Nie sądzę, żeby przyspieszone wybory to było to, co w tej chwili jest Polsce potrzebne, ale zachowuje w tej sprawie spokój - powiedział dziennikarzom w Sejmie lider Porozumienia Jarosław Gowin.
Szef klubu PiS Ryszard Terlecki poinformował, że prezes ugrupowania Jarosław Kaczyński stwierdził, że obecne negocjacje, dotyczące rekonstrukcji rządu nie mają sensu, skoro "dotychczasowi koalicjanci" występują z innym programem, z innymi pomysłami, z innymi wskazaniami do głosowań niż cały klub.
Terlecki informował, że każdemu członkowi klubu PiS, który zagłosuje niezgodnie z rekomendacją klubu ws. ustawy o ochronie zwierząt będą groziły konsekwencje, łącznie z zawieszeniem w prawach członka partii. Szef klubu PiS dodał, że jeśli "sytuacja do tego zmusi" rekonstrukcja rządu nastąpi bez uzgodnień z Solidarną Polską i Porozumieniem. Wykluczył opcję rządu mniejszościowego.
Jeżeli zajdzie taka sytuacja, to pójdziemy na wybory, oczywiście sami - dodał Terlecki.
Jarosław Gowin pytany, czy jest to groźba, nie chciał komentować tej wypowiedzi szefa klubu PiS. Nie sądzę, żeby przyspieszone wybory, to było to, co w tej chwili jest Polsce potrzebne, ale zachowujemy w tej sprawie spokój - powiedział lider Porozumienia. Jesteśmy przeciw zakazowi uboju rytualnego - zadeklarował.

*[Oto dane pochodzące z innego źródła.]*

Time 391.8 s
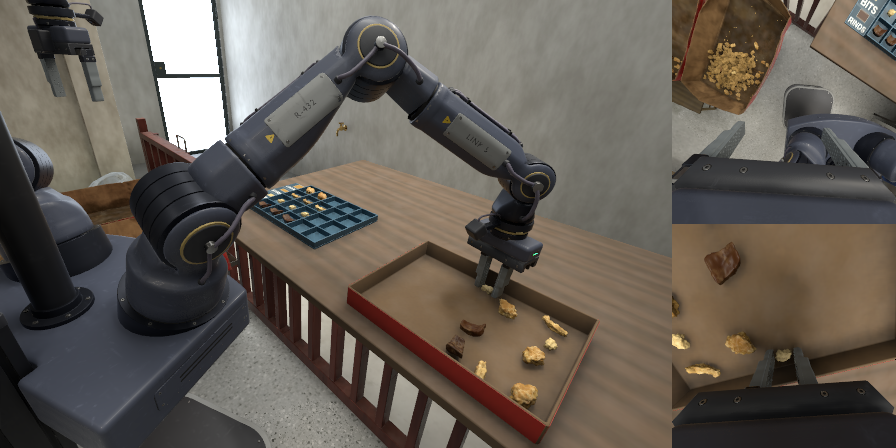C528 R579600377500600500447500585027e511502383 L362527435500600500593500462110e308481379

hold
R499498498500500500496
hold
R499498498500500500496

Rzeczniczka Porozumienia Magdalena Sroka podkreśliła, że jej partia uzależnia głosowanie nad projektem ustawy “Piątka dla zwierząt" od wprowadzenia poprawek do nowelizacji.
Przyjmujemy do wiadomości stanowisko PiS, natomiast my uzależniamy głosowanie nad tą ustawą od wprowadzenia naszych poprawek - wyrzucenia z niej uboju rytualnego albo wprowadzenia długiego vacatio legis, aby branża mogła się przygotować - powiedziała PAP Sroka.

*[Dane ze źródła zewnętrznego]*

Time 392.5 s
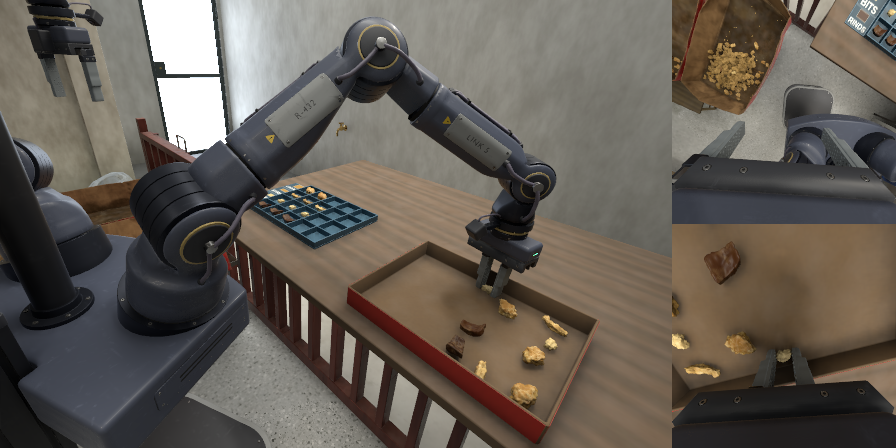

Dopytywana, czy będzie obowiązywała dyscyplina w Porozumieniu odparła, że "wszyscy zasadniczo zgadzają się" w tej kwestii. Podkreśliła, że podczas pierwszego głosowania nad odrzuceniem projektu w pierwszym czytaniu, posłowie Porozumienia wstrzymali się od głosu, bo uzależniali decyzję od poparcia dla poprawek.